Compilation of Rules and Regulations of the State of Georgia
Department 111 - RULES OF DEPARTMENT OF COMMUNITY HEALTH
Chapter 111-8 - HEALTHCARE FACILITY REGULATION
Subject 111-8-10 - LICENSURE OF CLINICAL LABORATORIES
Rule 111-8-10-.22 - Quality Control for Flow Cytometry

(1) A standard, consisting of latex beads or other uniform particles, shall be run to insure proper focusing and alignment of all lenses in the path, and for both the existing light source and signal (light scatter, fluorescence, etc.) detectors. The results of optical focusing/ alignment must be recorded each day.

(2) A threshold value for acceptable optical standardization shall be established for all relevant signals for each instrument and the focusing procedure repeated until these values are achieved or surpassed. If a particular threshold value cannot be attained, a written protocol for instituting corrective action must be available and used.

(3) A fluorescent standard, for each fluorochrome to be used, shall be run to insure adequate amplification of the fluorescent signal(s) each day of use and after any maintenance or adjustment of the instrument. This standard may be incorporated in the beads or other particles used for optical standardization or may be a separate bead of fixed cell preparation. If acceptable fluorescence separation cannot be attained, a written protocol instituting corrective action must be available and used.

(4) When performing analyses using two or more fluorochromes simultaneously, an appropriate procedure must be used to compensate for "spill over" into the other fluorescence detectors.

(5) For laser based instruments, the current input (amps) and laser light output (milliwatts), at the normal operating wavelength measured after the laser is peaked and normal operating power set, must be recorded as part of a daily quality control record.

(6) The use time of instruments with mercury fluorescent lamps must be recorded. Lamps must be replaced when the allowable use limit has been reached.

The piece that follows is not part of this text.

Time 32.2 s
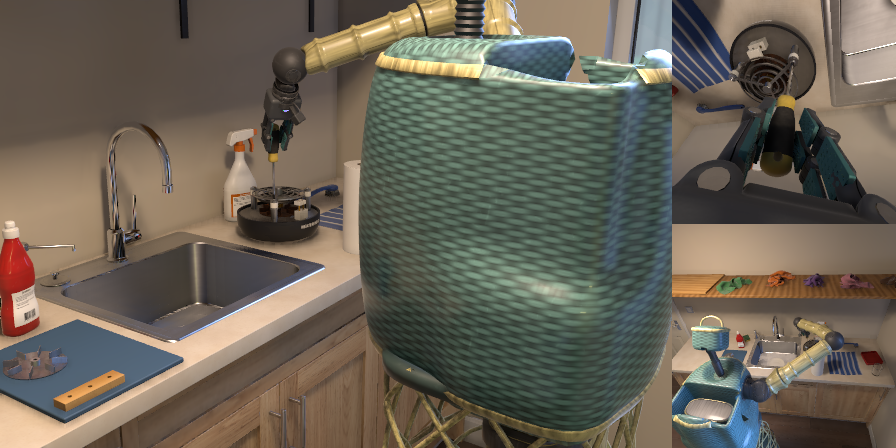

(7) The laboratory must run a positive and negative control each day of patient testing. The negative controls should include normal serum from a healthy individual. The positive control (using appropriate dilutions) should react with cells representing all HLA types (i.e., pulled high PRA sera).

(8) Each laboratory must establish and document its own threshold with multiple normal sera for discriminating positive crossmatches. For significant change in protocol, instrumentation, or software, the characterization of the positive threshold must be repeated.

(9) For internal labeling, the method used to allow fluorochrome labeled antibodies to penetrate the cell membrane must be documented as effective.

(10) Whether analyzed directly or fixed prior to analysis, labeled cells must be analyzed within a time period demonstrated by the laboratory to avoid significant loss of any cell sub-population or total cell numbers. Test samples must be analyzed within the same period, after staining, as the control samples.

(11) If analysis will be based on a population of cells selected by flow cytometry "gating" on size or density parameters, or selected depletion or enrichment techniques, control stains must be run for each test individual to detect the presence of contaminating cells in the selected population (i.e., monocyte contamination of lymphocytes gated by forward angle or forward angle vs. 90 degree light scatter must be detected with a monocyte specific marker antibody). For cell surface labeling, a method must be used to determine the proportion of viable cells in the population of counted cells (i.e., thidium bromide staining, CD45 staining). If this value falls below an established laboratory threshold, an appropriate reanalysis of specific measurements must be done.

(12) Conclusions about abnormal proportions of abnormal cell surface marker shall only be drawn in comparison with local control data obtained with the same instrument, reagents and techniques. Conclusions about leukemia/lymphoma classification shall be based on local or published reference data. Determination of percent positives must take into consideration the results of the negative control reagent.

(13) The specificity of monoclonal antibodies shall be verified by the published and/or manufacturer's documentation and, whenever possible, verified locally through tests with appropriate control cells prepared and tested by the same analysis. The quantities of reagents used for each test sample must be determined by the manufacturers from published data and, whenever possible, should be verified locally by appropriate titration procedures.

(14) Terminology used must be defined and/or must conform to nomenclature recommended/approved by the most recent International Workshop of Differentiation Antigens of Human Leukocytes or other appropriate scientific organizations.